Development Guidelines
======================

This repository is part of the Dask_ projects.  General development guidelines
including where to ask for help, a layout of repositories, testing practices,
and documentation and style standards are available at the `Dask developer
guidelines`_ in the main documentation.

.. _Dask: http://dask.org
.. _`Dask developer guidelines`: http://docs.dask.org/en/latest/develop.html

Install
-------
Clone this repository with git::

     git clone git@github.com:dask/distributed.git
     cd distributed

From the top level of your cloned Dask repository you can deploy and test a
local version of thisd project, along with all necessary dependencies, using
pixi_.

Pixi uses lockfiles to freeze the installed version of all dependencies.
To update the lockfile::

   pixi update

To keep a fork in sync with the upstream source::

   cd distributed
   git remote add upstream git@github.com:dask/distributed.git
   git remote -v
   git fetch -a upstream
   git checkout main
   git pull upstream main
   git push origin main

.. _pixi: https://pixi.prefix.dev/


Test
----

Test using ``pytest``::

   pixi run test

You can pass arbitrary pytest parameters to the command; e.g.::

   pixi run test distributed/tests/test_scheduler.py -k scatter

Test with coverage, including slow tests::

   pixi run test-ci

Generate a local coverage report after running ``test-ci``::

   pixi run coverage html

There are several variant environments for testing, against obsolete but
still supported versions of dependencies, as well as against variant and
experimental configurations::

   pixi run -e mindeps test-ci
   pixi run -e mindeps-array test-ci
   pixi run -e mindeps-dataframe test-ci
   pixi run -e py310 test-ci
   pixi run -e py311 test-ci
   pixi run -e py312 test-ci
   pixi run -e py313 test-ci
   pixi run -e py314 test-ci
   pixi run -e py314t test-ci
   pixi run -e nightly test-ci

There are also specialty test tasks::

   pixi run -e <any environment> test-noqueue


Tornado
-------

Dask.distributed is a Tornado TCP application.  Tornado provides us with both a
communication layer on top of sockets, as well as a syntax for writing
asynchronous coroutines, similar to asyncio.  You can make modest changes to
the policies within this library without understanding much about Tornado,
however moderate changes will probably require you to understand Tornado
IOLoops, coroutines, and a little about non-blocking communication..  The
Tornado API documentation is quite good and we recommend that you read the
following resources:

*  http://www.tornadoweb.org/en/stable/gen.html
*  http://www.tornadoweb.org/en/stable/ioloop.html

Additionally, if you want to interact at a low level with the communication
between workers and scheduler then you should understand the Tornado
``TCPServer`` and ``IOStream`` available here:

*  http://www.tornadoweb.org/en/stable/networking.html

Dask.distributed wraps a bit of logic around Tornado.  See
:doc:`Foundations<foundations>` for more information.

Writing Tests
-------------

Testing distributed systems is normally quite difficult because it is difficult
to inspect the state of all components when something goes wrong.  Fortunately,
the non-blocking asynchronous model within Tornado allows us to run a
scheduler, multiple workers, and multiple clients all within a single thread.
This gives us predictable performance, clean shutdowns, and the ability to drop
into any point of the code during execution.
At the same time, sometimes we want everything to run in different processes in
order to simulate a more realistic setting.

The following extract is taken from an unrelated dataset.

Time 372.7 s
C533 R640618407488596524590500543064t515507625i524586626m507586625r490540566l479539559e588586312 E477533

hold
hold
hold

The test suite contains three kinds of tests

1.  ``@gen_cluster``: Fully asynchronous tests where all components live in the
    same event loop in the main thread.  These are good for testing complex
    logic and inspecting the state of the system directly.  They are also
    easier to debug and cause the fewest problems with shutdowns.
2.  ``def test_foo(client)``: Tests with multiple processes forked from the main
    process.  These are good for testing the synchronous (normal user) API and
    when triggering hard failures for resilience tests.
3.  ``popen``: Tests that call out to the command line to start the system.
    These are rare and mostly for testing the command line interface.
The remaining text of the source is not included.